"You could say that even if we had the best managers and best engineers in the world, youre in a business where something could cause you to have a tragedy like this," Gehman said. "On the other hand we think we have found issues, practices, and managerial and budgetary kinds of things we believe could have been done better even if we hadnt had the accident."
However, Gehman was less circumspect about the underlying cause of the accident when he spoke last week with a room of Washington space insiders at George Washington University about what the board's conclusion would be.
According to industry sources in attendance, Gehman said Columbias accident was not "not an anomalous event, but a predictable outcome" of the way NASA manages the space shuttle program.
Gehman gave another hint to reporters during the July 11 press briefing, saying the CAIBs final report would shine a rather harsh light on NASA. Asked if the report would contain any news, given the board's commitment to release findings and recommendations as they are finalized, Gehman said, "there may be some news value in the tone of the report."
NASAs human space flight programs are subjected to countless safety reviews, but none in recent memory have had the clout or budget as the Columbia Accident Investigation Board.
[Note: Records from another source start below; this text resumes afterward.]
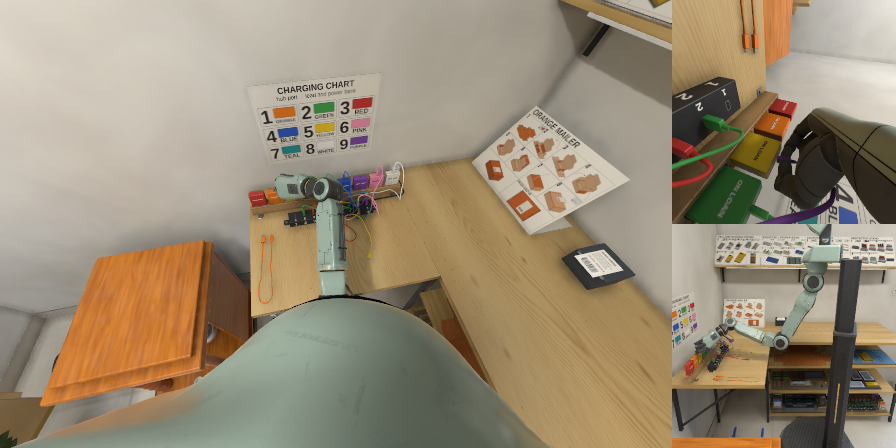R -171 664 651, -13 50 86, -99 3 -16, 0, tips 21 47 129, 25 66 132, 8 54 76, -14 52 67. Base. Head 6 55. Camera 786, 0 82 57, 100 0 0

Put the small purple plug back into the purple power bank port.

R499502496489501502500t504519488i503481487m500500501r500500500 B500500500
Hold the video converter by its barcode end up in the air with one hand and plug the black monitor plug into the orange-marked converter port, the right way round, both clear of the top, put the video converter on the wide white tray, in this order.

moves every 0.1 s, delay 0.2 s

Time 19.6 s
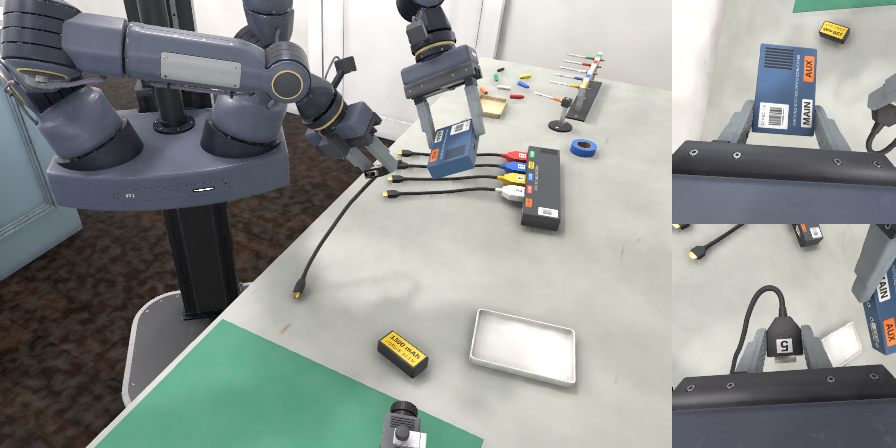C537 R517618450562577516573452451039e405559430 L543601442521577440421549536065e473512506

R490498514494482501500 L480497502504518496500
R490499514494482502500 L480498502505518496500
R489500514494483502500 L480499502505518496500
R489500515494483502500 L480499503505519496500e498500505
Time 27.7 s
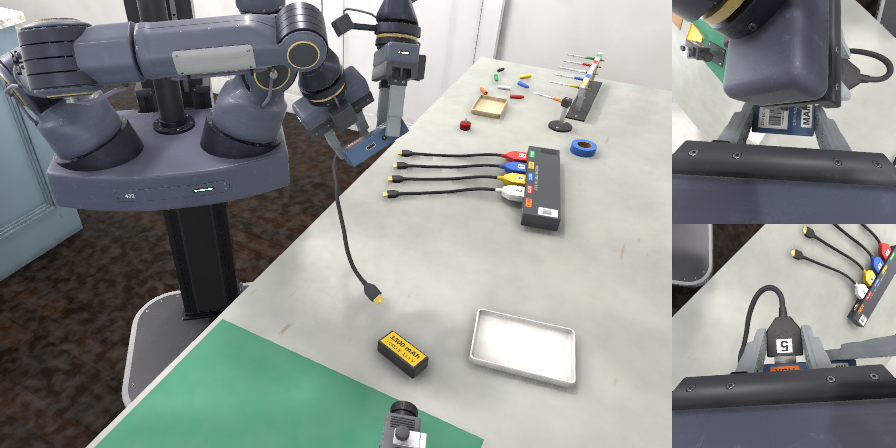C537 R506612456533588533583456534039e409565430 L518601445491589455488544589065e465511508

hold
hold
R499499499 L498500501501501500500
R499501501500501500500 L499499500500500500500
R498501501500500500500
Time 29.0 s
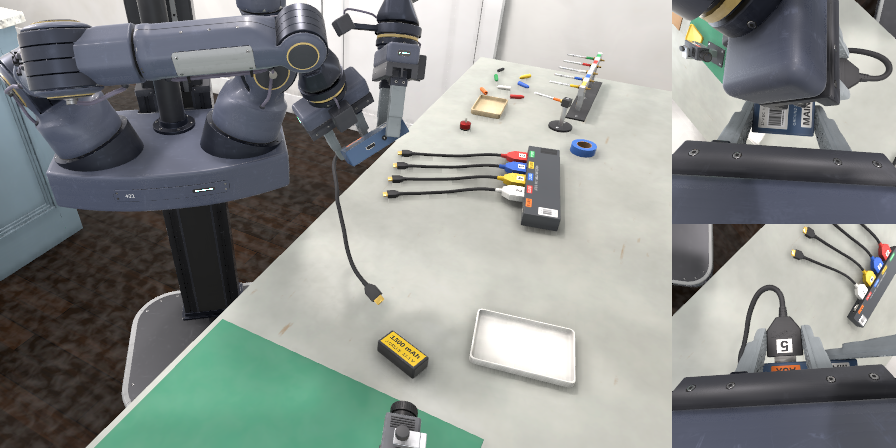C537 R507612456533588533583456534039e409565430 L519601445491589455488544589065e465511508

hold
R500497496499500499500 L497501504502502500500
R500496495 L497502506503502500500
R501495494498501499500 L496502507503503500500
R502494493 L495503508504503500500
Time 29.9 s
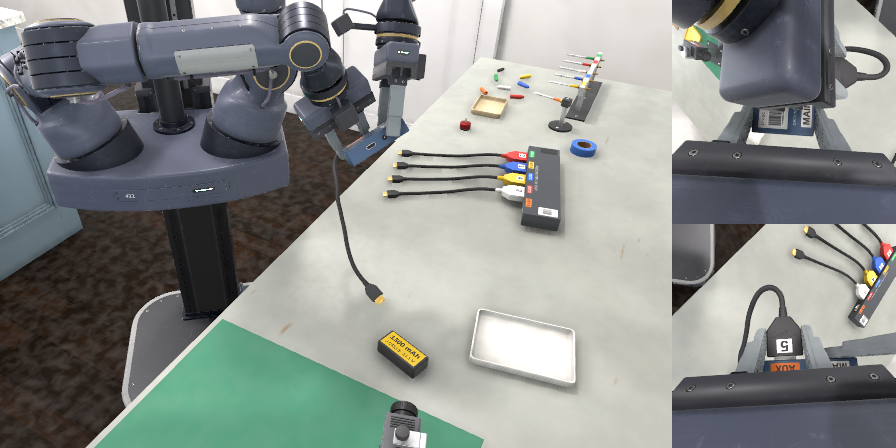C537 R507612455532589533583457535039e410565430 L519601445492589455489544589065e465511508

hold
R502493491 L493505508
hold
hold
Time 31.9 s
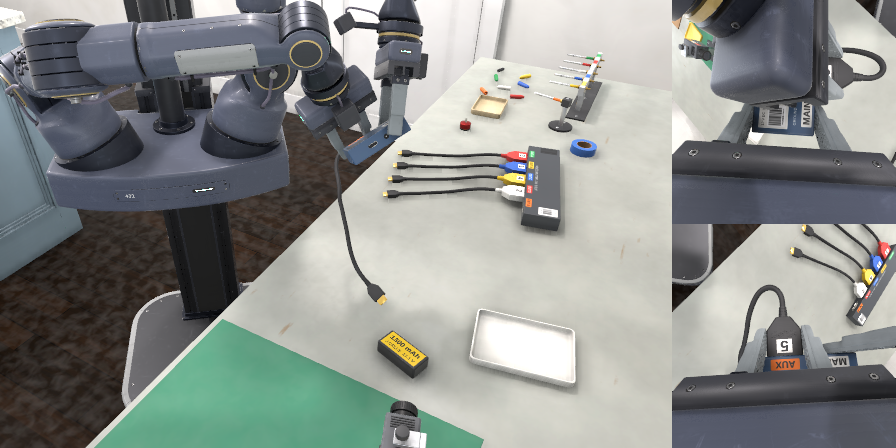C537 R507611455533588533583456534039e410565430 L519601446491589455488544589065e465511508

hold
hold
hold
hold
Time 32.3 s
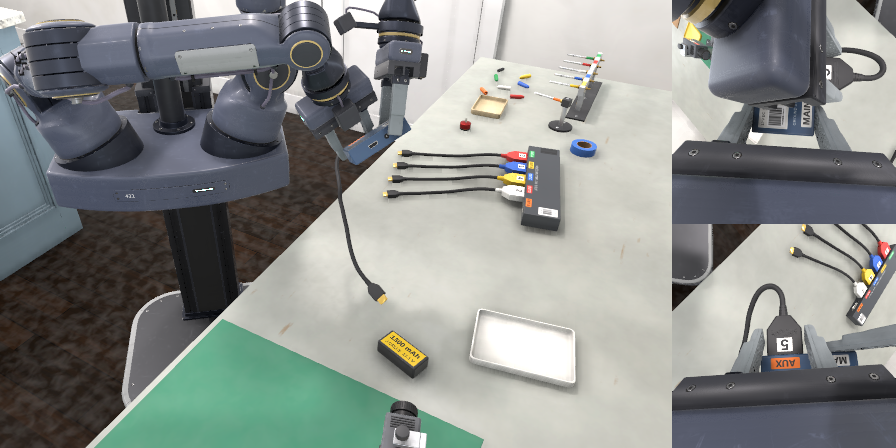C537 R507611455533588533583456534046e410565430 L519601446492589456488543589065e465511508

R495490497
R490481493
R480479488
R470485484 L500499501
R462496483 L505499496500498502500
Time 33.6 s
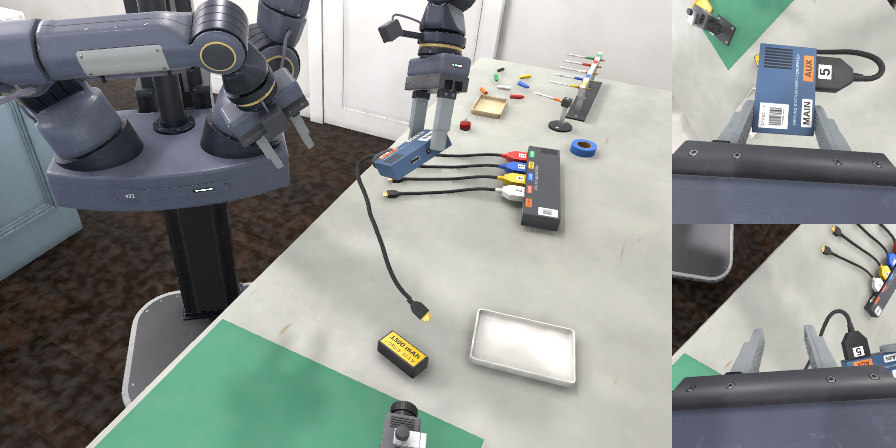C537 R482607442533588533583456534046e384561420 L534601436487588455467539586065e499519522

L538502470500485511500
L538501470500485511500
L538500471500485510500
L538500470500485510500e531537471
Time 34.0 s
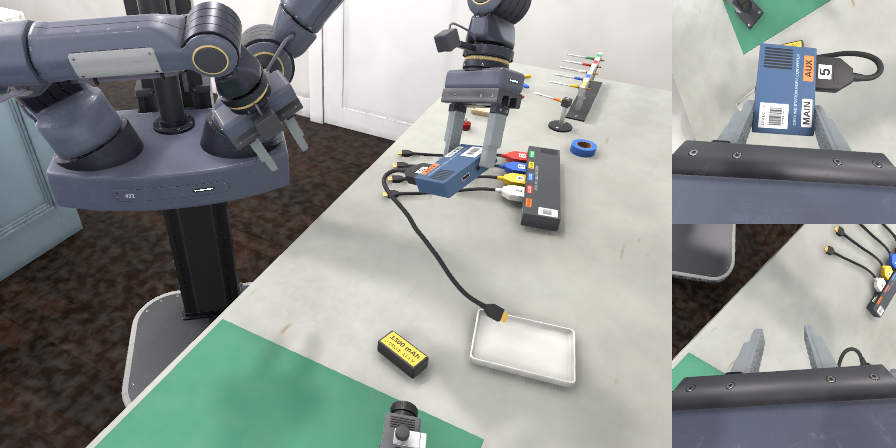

Gehman said that by the time all is said and done -- release of the report has been delayed until the third week in August -- the board will have spent $15 million to $20 million of the $50 million Congress approved in the immediate aftermath of the Columbia accident.
Gehman said the boards budget does not include the personnel and other expenses NASA has incurred in support of the investigation, nor does it include the approximately $300 million that the Federal Emergency Management Agency spent on several months of debris recovery in East Texas and Western Louisiana.
While the board has a broad jurisdiction to investigate the underlying causes of the Columbia accident, its mandate does not extend to the other part of NASAs human space flight program, the International Space Station (ISS). Gehman said Friday that the board has made only a cursory examination of the way safety and mission assurance is handled in the ISS program.
U.S. Air Force Maj. Gen. Kenneth Hess, a member of the board, said investigators looked at the space station program for insight into how NASA handles micrometeoroid threat and in the process saw as many differences as similarities between the two programs.
"We looked at safety and mission assurance between ISS and shuttle and found some similarities but also found that they each have their own distinct personalities," Hess said.
Gehman said after the press conference that any management deficiencies the investigation turns up should be corrected throughout the agency, not just the space shuttle program.
"It will apply to the way they do everything," Gehman said. NASA spokesman Al Feinberg indicated that the agencys soul searching wouldnt be limited to just the space shuttle program.
"Obviously we want to hear what the board has to say on the shuttle program" Feinberg said. "If there is something we can pullout of there that can help station in terms of safety we would work that into our program. Just because its not shuttle doesnt mean space station isnt going to be looking at it."
Fridays press conference capped off a week in which investigators proved in a dramatic test stand demonstration the serious damage a chunk of foam can do to a shuttle wing. The test, conducted Monday at the Southwest Research Institute in San Antonio, Tex., blew a 16-inch wide hole in the leading edge of a wing section taken from the Space Shuttle Atlantis.
Board member James Hallock, chief of the U.S. Department of Transportations aviation safety division, said Friday that investigators do not believe that Columbias breech was as large as the breech created on the test stand July 7. Hallock said the best analysis suggests a hole 6 inches to 10 inches across. Had the orbiter suffered a 16-inch brief, Hallock said, "Columbia would not have made it to the state of Texas."
On Tuesday, Gehman went to Capital Hill to inform NASAs congressional oversight committees that the board would not meet a July 23 target for completing its report. That date was targeted to give lawmakers a chance to receive the report before breaking for a month long August recess. The board plans to issue at least a couple more interim recommendations before the report is released, but none of them, Gehman said, will be as challenging as the on orbit inspection and repair recommendation the board issued June 27.
The board also released Friday a detailed second-by-second account of Columbias last flight, from launch through re-entry and breakup.